I saw that too. I read the links as saying any program that is run, including within a virtualized environment, can access the CPU ID.
If this is true, it means any virtualized Windows is going to be getting the CPU ID of the system (most likely) and sending it to Microsoft, since they collect a large amount of such information via telemetry.
I almost never run closed source software, but I have occasionally run closed source software in a virtualized environment and then deleted the virtualized environment after. According to this, those closed source programs could be getting my CPU ID, sending it somewhere, and then even if I delete the program the CPU ID can be used to continue to track me.
replied to your post, even if @procShield is stating something slightly incorrectly, the post still brings up some really valid and interesting concerns.
Also, if a website were to try to do a unique fingerprint of a user using a RAM hash, would that RAM hash hold as consistent in a disposable Qubes AppVM in which the total allocated RAM could vary but is always less than the total RAM?

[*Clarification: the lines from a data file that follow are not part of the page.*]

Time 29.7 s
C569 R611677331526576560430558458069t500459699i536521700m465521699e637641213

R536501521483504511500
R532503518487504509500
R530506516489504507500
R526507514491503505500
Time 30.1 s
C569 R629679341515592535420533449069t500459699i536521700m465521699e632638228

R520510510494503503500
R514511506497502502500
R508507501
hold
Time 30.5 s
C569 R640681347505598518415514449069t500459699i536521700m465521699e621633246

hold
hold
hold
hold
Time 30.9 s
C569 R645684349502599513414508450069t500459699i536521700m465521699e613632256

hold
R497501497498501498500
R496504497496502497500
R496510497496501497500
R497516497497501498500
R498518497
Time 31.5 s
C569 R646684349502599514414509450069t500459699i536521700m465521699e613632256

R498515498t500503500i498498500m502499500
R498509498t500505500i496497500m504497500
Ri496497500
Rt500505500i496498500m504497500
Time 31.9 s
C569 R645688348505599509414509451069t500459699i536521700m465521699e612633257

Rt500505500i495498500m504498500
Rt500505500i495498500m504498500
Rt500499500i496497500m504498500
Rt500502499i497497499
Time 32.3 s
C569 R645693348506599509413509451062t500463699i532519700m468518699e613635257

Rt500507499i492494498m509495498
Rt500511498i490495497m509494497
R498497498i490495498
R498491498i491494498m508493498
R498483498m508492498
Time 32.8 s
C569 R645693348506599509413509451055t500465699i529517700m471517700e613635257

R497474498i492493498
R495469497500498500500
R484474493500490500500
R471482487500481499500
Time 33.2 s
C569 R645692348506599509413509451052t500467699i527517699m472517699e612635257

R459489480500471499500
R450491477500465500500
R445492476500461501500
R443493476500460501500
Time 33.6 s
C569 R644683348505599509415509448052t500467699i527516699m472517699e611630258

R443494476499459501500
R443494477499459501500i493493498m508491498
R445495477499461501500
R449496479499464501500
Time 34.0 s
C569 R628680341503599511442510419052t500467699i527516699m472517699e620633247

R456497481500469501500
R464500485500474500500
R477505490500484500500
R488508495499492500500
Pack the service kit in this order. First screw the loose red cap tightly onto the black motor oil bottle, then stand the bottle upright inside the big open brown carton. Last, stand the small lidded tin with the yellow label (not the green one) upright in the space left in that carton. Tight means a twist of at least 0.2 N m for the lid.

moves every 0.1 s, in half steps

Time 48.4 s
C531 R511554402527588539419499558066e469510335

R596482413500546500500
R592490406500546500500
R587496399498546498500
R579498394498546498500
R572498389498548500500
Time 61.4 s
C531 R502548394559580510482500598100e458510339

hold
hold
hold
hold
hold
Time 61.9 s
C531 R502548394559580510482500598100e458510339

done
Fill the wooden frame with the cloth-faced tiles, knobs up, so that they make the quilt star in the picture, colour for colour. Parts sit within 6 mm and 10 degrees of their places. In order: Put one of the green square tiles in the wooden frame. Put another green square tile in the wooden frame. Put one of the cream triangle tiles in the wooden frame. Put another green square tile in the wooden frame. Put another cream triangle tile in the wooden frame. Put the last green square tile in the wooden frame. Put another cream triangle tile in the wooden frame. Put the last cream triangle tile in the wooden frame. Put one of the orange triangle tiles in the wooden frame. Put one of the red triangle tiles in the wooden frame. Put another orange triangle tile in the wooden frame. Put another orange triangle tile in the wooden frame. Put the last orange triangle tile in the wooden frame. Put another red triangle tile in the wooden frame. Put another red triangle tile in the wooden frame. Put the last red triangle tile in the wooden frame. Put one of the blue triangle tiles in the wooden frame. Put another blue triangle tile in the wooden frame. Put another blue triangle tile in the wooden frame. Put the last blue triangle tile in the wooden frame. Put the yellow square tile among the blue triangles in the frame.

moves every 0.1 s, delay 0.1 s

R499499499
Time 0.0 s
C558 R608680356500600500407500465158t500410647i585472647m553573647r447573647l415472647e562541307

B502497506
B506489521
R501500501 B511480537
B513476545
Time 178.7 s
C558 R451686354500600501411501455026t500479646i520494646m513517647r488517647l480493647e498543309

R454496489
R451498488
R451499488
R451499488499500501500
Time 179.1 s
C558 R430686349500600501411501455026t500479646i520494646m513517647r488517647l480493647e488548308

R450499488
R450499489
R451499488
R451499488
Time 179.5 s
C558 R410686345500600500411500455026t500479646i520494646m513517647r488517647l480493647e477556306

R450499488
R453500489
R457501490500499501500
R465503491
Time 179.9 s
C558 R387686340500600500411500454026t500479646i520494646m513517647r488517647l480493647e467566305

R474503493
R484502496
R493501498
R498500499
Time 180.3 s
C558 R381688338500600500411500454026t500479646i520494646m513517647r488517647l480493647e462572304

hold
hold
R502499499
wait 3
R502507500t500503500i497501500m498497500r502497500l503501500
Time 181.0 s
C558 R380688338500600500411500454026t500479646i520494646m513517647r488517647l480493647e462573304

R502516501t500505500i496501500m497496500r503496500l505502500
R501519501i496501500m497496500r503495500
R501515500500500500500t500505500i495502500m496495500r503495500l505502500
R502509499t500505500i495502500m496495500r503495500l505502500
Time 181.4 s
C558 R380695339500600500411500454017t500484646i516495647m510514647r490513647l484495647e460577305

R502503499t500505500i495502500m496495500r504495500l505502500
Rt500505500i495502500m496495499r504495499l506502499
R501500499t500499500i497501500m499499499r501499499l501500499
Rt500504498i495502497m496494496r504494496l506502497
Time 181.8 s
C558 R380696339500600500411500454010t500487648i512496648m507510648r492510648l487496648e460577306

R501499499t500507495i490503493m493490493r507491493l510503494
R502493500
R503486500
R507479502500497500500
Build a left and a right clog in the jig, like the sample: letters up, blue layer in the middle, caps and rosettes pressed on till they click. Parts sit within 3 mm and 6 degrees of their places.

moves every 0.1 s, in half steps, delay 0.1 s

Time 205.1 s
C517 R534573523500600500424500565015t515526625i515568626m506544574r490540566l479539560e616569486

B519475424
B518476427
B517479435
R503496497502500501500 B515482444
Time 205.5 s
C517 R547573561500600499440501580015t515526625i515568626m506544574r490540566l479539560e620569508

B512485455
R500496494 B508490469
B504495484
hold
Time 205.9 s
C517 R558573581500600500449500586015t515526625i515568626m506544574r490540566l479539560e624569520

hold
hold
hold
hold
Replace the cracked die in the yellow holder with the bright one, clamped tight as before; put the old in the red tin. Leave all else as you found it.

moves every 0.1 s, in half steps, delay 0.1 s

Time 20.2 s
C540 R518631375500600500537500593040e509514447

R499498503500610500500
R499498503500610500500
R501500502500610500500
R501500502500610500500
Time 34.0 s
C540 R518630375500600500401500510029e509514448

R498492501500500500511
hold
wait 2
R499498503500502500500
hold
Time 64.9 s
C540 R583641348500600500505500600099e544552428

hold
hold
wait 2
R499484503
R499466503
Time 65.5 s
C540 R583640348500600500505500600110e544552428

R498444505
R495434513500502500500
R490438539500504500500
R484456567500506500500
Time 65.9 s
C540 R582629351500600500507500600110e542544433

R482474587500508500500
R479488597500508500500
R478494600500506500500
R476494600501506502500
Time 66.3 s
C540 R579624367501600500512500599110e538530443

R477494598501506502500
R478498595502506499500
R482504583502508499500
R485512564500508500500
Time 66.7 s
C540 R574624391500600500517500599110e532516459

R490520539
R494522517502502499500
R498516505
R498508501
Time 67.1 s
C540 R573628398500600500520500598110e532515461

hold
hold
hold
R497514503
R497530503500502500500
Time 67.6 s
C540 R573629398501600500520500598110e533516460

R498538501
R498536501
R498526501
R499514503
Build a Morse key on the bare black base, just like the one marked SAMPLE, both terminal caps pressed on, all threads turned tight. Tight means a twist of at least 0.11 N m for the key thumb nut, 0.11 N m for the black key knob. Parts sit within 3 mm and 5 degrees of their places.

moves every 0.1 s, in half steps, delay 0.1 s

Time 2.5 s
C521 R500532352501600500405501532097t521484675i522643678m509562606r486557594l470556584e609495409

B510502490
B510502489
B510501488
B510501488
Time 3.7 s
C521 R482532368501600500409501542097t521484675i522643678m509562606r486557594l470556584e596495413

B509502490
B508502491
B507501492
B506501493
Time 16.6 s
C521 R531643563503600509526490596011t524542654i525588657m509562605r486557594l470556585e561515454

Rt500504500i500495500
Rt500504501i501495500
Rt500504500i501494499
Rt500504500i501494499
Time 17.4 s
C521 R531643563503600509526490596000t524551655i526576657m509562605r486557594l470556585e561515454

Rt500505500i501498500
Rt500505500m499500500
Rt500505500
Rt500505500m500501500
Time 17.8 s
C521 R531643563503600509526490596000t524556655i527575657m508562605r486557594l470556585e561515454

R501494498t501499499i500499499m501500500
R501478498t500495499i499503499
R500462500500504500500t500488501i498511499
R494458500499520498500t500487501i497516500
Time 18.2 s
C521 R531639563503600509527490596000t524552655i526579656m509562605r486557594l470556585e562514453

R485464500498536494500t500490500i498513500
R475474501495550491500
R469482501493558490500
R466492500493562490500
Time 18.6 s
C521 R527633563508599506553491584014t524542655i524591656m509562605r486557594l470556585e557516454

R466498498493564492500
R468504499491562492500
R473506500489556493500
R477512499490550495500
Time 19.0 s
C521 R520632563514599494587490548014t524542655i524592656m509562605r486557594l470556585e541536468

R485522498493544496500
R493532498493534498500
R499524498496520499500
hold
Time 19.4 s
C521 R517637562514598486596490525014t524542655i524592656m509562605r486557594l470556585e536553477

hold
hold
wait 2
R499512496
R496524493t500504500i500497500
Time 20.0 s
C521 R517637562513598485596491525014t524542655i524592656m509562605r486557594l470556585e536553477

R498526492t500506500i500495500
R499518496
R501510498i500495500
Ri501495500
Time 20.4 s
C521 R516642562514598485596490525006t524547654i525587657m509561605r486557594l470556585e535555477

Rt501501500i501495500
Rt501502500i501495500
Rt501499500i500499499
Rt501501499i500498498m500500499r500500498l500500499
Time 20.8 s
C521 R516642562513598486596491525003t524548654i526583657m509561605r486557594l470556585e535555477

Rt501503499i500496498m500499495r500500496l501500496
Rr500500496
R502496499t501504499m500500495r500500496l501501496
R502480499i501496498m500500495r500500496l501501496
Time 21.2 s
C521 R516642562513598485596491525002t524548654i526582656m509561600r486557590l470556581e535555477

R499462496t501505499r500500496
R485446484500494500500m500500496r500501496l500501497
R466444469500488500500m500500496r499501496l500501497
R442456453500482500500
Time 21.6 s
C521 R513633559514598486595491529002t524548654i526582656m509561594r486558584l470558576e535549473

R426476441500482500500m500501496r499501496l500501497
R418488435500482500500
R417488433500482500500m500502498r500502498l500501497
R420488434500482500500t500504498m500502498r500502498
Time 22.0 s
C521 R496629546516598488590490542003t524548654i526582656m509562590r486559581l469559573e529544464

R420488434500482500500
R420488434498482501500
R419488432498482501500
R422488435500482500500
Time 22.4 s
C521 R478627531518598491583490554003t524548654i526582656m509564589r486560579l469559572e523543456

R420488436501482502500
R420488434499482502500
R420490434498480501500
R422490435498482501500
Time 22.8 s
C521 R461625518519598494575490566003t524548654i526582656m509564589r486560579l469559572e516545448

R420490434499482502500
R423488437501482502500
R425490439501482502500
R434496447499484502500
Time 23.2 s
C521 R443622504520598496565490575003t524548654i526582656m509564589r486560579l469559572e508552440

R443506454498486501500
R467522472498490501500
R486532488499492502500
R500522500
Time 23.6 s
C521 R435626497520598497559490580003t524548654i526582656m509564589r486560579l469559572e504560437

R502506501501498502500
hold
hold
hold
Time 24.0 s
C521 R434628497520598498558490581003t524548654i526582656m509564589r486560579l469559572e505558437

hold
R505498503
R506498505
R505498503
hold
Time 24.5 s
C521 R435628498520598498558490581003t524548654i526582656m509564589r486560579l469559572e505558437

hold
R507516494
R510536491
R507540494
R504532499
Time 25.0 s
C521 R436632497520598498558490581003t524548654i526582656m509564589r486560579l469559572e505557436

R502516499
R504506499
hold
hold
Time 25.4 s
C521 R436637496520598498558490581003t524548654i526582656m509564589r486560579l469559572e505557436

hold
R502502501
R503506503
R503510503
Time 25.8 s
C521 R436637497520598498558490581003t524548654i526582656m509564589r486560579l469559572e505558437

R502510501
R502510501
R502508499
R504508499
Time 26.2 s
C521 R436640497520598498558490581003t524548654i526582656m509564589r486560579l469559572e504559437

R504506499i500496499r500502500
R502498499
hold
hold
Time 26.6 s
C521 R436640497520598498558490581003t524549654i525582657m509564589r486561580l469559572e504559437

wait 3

edit: I am not being able to make more posts until 7 hours has elapsed. @renehoj you are probably right. I think I was using the term “CPU ID” as my way of saying unique CPU identifier (like a CPU serial number), but that might not be a risk at all. Even if that can’t be determined, I have seen some new hardware based fingerprinting on GIT that can’t really be spoofed yet, but I am not sure whether big technology is deploying that because it seems like probably 95 percent of users don’t understand canvas fingerprinting, and of the 5 percent that do, probably almost all 5 percent is only blocking canvas fingerprinting and not any of the other fingerprinting types. I think the amount of users who alter metrics to try to block most of the standard fingerprinting methods is probably less than 1/10,000 and it’s so small that it doesn’t affect their profit enough to deploy new methods.
I don’t know what precisely is going on, but I have observed machine behavior.
Java constantly gets interfered with even if I am using tor. I’m not sure how this happens, but I know it is highly repeatable and persistent.
I have noticed CPU “bursts” with multimedia. Google through invidious .onions. That processing reaction must be fairly specific, although maybe only so far as the CPU series.
If I understand correctly, the CPU frequencies, however, are slightly unique due to variations in the fabrication process. I know Mozilla can get proc/cpuinfo and can lifetime ban someone without any due process, but if you virtualize or essentially alter your system, then Mozilla corp functions suddenly work again. So they must get individual IDs connected to hardware properties somehow.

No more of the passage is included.